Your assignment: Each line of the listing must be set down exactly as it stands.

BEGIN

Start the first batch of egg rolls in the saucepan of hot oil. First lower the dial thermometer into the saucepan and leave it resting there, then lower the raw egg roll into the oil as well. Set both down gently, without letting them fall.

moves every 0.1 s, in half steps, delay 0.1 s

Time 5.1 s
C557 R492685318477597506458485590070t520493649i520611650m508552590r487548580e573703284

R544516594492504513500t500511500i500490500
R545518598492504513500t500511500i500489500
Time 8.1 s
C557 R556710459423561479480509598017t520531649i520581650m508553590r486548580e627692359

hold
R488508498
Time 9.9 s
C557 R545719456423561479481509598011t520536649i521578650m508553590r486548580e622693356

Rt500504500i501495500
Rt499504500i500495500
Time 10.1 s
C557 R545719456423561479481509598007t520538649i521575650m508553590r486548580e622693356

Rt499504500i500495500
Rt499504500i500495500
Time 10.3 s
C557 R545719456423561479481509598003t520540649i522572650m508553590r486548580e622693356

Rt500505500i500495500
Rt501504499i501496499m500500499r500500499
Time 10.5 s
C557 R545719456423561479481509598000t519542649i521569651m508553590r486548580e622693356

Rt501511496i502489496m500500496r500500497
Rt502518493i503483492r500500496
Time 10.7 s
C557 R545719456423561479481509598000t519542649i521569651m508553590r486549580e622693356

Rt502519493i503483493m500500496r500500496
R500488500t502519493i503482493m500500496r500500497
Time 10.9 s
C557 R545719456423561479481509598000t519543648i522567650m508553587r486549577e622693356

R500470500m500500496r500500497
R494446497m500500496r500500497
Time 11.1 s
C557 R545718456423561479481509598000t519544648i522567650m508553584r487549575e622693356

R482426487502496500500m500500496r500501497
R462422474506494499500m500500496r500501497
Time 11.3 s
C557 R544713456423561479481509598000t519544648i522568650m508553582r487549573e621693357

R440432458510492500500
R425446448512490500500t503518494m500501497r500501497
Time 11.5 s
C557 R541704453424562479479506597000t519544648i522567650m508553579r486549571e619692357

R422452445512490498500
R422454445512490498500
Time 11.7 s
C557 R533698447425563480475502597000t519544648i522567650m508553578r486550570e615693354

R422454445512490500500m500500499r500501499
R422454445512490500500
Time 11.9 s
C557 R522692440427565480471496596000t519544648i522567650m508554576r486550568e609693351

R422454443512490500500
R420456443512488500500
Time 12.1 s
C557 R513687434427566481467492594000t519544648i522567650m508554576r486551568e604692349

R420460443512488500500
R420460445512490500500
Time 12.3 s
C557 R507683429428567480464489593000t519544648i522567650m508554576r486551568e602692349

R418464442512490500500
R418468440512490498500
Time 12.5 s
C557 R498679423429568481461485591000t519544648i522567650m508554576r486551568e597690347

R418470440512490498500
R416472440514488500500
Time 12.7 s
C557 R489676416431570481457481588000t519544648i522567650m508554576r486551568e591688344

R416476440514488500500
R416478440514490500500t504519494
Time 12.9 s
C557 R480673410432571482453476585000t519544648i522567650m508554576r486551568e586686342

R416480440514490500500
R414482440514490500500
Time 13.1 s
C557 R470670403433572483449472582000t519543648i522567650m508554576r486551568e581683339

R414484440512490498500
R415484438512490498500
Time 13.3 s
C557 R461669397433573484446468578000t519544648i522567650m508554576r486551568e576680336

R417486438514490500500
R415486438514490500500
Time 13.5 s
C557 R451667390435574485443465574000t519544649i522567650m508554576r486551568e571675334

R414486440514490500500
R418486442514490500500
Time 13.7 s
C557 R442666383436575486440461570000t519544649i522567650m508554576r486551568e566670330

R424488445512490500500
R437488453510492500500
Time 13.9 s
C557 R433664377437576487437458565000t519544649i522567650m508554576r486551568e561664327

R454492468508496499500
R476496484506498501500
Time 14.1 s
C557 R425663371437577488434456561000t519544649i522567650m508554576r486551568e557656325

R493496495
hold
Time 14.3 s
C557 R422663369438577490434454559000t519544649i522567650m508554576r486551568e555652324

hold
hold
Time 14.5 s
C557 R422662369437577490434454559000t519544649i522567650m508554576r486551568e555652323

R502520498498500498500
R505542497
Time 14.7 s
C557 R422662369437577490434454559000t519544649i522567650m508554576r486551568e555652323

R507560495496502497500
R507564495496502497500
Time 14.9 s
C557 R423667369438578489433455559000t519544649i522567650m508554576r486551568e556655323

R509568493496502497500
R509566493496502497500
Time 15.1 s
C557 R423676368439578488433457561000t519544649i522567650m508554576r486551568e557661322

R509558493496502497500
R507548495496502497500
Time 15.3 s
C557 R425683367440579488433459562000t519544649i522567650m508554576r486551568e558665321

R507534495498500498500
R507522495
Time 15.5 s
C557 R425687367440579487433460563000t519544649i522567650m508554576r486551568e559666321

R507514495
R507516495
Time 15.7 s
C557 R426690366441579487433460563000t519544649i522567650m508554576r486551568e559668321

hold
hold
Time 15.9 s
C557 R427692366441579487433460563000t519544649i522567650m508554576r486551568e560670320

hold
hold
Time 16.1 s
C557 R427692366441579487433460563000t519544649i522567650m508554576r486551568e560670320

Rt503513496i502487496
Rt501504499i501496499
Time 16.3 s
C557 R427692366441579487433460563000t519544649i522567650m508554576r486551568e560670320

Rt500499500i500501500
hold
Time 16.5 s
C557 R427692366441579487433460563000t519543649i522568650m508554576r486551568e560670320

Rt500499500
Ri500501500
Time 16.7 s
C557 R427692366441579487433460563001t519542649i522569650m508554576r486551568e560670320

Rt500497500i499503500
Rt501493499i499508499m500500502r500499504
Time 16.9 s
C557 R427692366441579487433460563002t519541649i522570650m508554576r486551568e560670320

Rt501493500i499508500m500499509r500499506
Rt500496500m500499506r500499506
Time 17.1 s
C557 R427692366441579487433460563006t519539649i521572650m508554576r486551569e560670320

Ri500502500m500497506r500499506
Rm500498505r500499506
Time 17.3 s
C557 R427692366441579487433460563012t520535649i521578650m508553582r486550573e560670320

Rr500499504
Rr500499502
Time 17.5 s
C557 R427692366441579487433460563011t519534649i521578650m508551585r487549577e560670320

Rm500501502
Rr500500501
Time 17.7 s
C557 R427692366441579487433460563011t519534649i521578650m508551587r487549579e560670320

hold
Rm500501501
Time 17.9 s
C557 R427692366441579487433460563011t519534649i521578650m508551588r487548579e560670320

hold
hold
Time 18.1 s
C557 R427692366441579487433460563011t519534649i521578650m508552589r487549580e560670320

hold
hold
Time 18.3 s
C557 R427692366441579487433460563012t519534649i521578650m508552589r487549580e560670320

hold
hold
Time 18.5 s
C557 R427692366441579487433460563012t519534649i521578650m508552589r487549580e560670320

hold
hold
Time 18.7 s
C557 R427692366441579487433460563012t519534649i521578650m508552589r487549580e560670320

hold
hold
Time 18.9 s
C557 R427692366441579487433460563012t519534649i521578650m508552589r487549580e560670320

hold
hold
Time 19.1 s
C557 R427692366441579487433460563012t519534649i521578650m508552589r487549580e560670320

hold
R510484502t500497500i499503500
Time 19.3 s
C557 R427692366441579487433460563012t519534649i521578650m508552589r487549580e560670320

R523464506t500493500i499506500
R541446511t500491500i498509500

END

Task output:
Start the first batch of egg rolls in the saucepan of hot oil. First lower the dial thermometer into the saucepan and leave it resting there, then lower the raw egg roll into the oil as well. Set both down gently, without letting them fall.

moves every 0.1 s, in half steps, delay 0.1 s

Time 5.1 s
C557 R492685318477597506458485590070t520493649i520611650m508552590r487548580e573703284

R544516594492504513500t500511500i500490500
R545518598492504513500t500511500i500489500
Time 8.1 s
C557 R556710459423561479480509598017t520531649i520581650m508553590r486548580e627692359

hold
R488508498
Time 9.9 s
C557 R545719456423561479481509598011t520536649i521578650m508553590r486548580e622693356

Rt500504500i501495500
Rt499504500i500495500
Time 10.1 s
C557 R545719456423561479481509598007t520538649i521575650m508553590r486548580e622693356

Rt499504500i500495500
Rt499504500i500495500
Time 10.3 s
C557 R545719456423561479481509598003t520540649i522572650m508553590r486548580e622693356

Rt500505500i500495500
Rt501504499i501496499m500500499r500500499
Time 10.5 s
C557 R545719456423561479481509598000t519542649i521569651m508553590r486548580e622693356

Rt501511496i502489496m500500496r500500497
Rt502518493i503483492r500500496
Time 10.7 s
C557 R545719456423561479481509598000t519542649i521569651m508553590r486549580e622693356

Rt502519493i503483493m500500496r500500496
R500488500t502519493i503482493m500500496r500500497
Time 10.9 s
C557 R545719456423561479481509598000t519543648i522567650m508553587r486549577e622693356

R500470500m500500496r500500497
R494446497m500500496r500500497
Time 11.1 s
C557 R545718456423561479481509598000t519544648i522567650m508553584r487549575e622693356

R482426487502496500500m500500496r500501497
R462422474506494499500m500500496r500501497
Time 11.3 s
C557 R544713456423561479481509598000t519544648i522568650m508553582r487549573e621693357

R440432458510492500500
R425446448512490500500t503518494m500501497r500501497
Time 11.5 s
C557 R541704453424562479479506597000t519544648i522567650m508553579r486549571e619692357

R422452445512490498500
R422454445512490498500
Time 11.7 s
C557 R533698447425563480475502597000t519544648i522567650m508553578r486550570e615693354

R422454445512490500500m500500499r500501499
R422454445512490500500
Time 11.9 s
C557 R522692440427565480471496596000t519544648i522567650m508554576r486550568e609693351

R422454443512490500500
R420456443512488500500
Time 12.1 s
C557 R513687434427566481467492594000t519544648i522567650m508554576r486551568e604692349

R420460443512488500500
R420460445512490500500
Time 12.3 s
C557 R507683429428567480464489593000t519544648i522567650m508554576r486551568e602692349

R418464442512490500500
R418468440512490498500
Time 12.5 s
C557 R498679423429568481461485591000t519544648i522567650m508554576r486551568e597690347

R418470440512490498500
R416472440514488500500
Time 12.7 s
C557 R489676416431570481457481588000t519544648i522567650m508554576r486551568e591688344

R416476440514488500500
R416478440514490500500t504519494
Time 12.9 s
C557 R480673410432571482453476585000t519544648i522567650m508554576r486551568e586686342

R416480440514490500500
R414482440514490500500
Time 13.1 s
C557 R470670403433572483449472582000t519543648i522567650m508554576r486551568e581683339

R414484440512490498500
R415484438512490498500
Time 13.3 s
C557 R461669397433573484446468578000t519544648i522567650m508554576r486551568e576680336

R417486438514490500500
R415486438514490500500
Time 13.5 s
C557 R451667390435574485443465574000t519544649i522567650m508554576r486551568e571675334

R414486440514490500500
R418486442514490500500
Time 13.7 s
C557 R442666383436575486440461570000t519544649i522567650m508554576r486551568e566670330

R424488445512490500500
R437488453510492500500
Time 13.9 s
C557 R433664377437576487437458565000t519544649i522567650m508554576r486551568e561664327

R454492468508496499500
R476496484506498501500
Time 14.1 s
C557 R425663371437577488434456561000t519544649i522567650m508554576r486551568e557656325

R493496495
hold
Time 14.3 s
C557 R422663369438577490434454559000t519544649i522567650m508554576r486551568e555652324

hold
hold
Time 14.5 s
C557 R422662369437577490434454559000t519544649i522567650m508554576r486551568e555652323

R502520498498500498500
R505542497
Time 14.7 s
C557 R422662369437577490434454559000t519544649i522567650m508554576r486551568e555652323

R507560495496502497500
R507564495496502497500
Time 14.9 s
C557 R423667369438578489433455559000t519544649i522567650m508554576r486551568e556655323

R509568493496502497500
R509566493496502497500
Time 15.1 s
C557 R423676368439578488433457561000t519544649i522567650m508554576r486551568e557661322

R509558493496502497500
R507548495496502497500
Time 15.3 s
C557 R425683367440579488433459562000t519544649i522567650m508554576r486551568e558665321

R507534495498500498500
R507522495
Time 15.5 s
C557 R425687367440579487433460563000t519544649i522567650m508554576r486551568e559666321

R507514495
R507516495
Time 15.7 s
C557 R426690366441579487433460563000t519544649i522567650m508554576r486551568e559668321

hold
hold
Time 15.9 s
C557 R427692366441579487433460563000t519544649i522567650m508554576r486551568e560670320

hold
hold
Time 16.1 s
C557 R427692366441579487433460563000t519544649i522567650m508554576r486551568e560670320

Rt503513496i502487496
Rt501504499i501496499
Time 16.3 s
C557 R427692366441579487433460563000t519544649i522567650m508554576r486551568e560670320

Rt500499500i500501500
hold
Time 16.5 s
C557 R427692366441579487433460563000t519543649i522568650m508554576r486551568e560670320

Rt500499500
Ri500501500
Time 16.7 s
C557 R427692366441579487433460563001t519542649i522569650m508554576r486551568e560670320

Rt500497500i499503500
Rt501493499i499508499m500500502r500499504
Time 16.9 s
C557 R427692366441579487433460563002t519541649i522570650m508554576r486551568e560670320

Rt501493500i499508500m500499509r500499506
Rt500496500m500499506r500499506
Time 17.1 s
C557 R427692366441579487433460563006t519539649i521572650m508554576r486551569e560670320

Ri500502500m500497506r500499506
Rm500498505r500499506
Time 17.3 s
C557 R427692366441579487433460563012t520535649i521578650m508553582r486550573e560670320

Rr500499504
Rr500499502
Time 17.5 s
C557 R427692366441579487433460563011t519534649i521578650m508551585r487549577e560670320

Rm500501502
Rr500500501
Time 17.7 s
C557 R427692366441579487433460563011t519534649i521578650m508551587r487549579e560670320

hold
Rm500501501
Time 17.9 s
C557 R427692366441579487433460563011t519534649i521578650m508551588r487548579e560670320

hold
hold
Time 18.1 s
C557 R427692366441579487433460563011t519534649i521578650m508552589r487549580e560670320

hold
hold
Time 18.3 s
C557 R427692366441579487433460563012t519534649i521578650m508552589r487549580e560670320

hold
hold
Time 18.5 s
C557 R427692366441579487433460563012t519534649i521578650m508552589r487549580e560670320

hold
hold
Time 18.7 s
C557 R427692366441579487433460563012t519534649i521578650m508552589r487549580e560670320

hold
hold
Time 18.9 s
C557 R427692366441579487433460563012t519534649i521578650m508552589r487549580e560670320

hold
hold
Time 19.1 s
C557 R427692366441579487433460563012t519534649i521578650m508552589r487549580e560670320

hold
R510484502t500497500i499503500
Time 19.3 s
C557 R427692366441579487433460563012t519534649i521578650m508552589r487549580e560670320

R523464506t500493500i499506500
R541446511t500491500i498509500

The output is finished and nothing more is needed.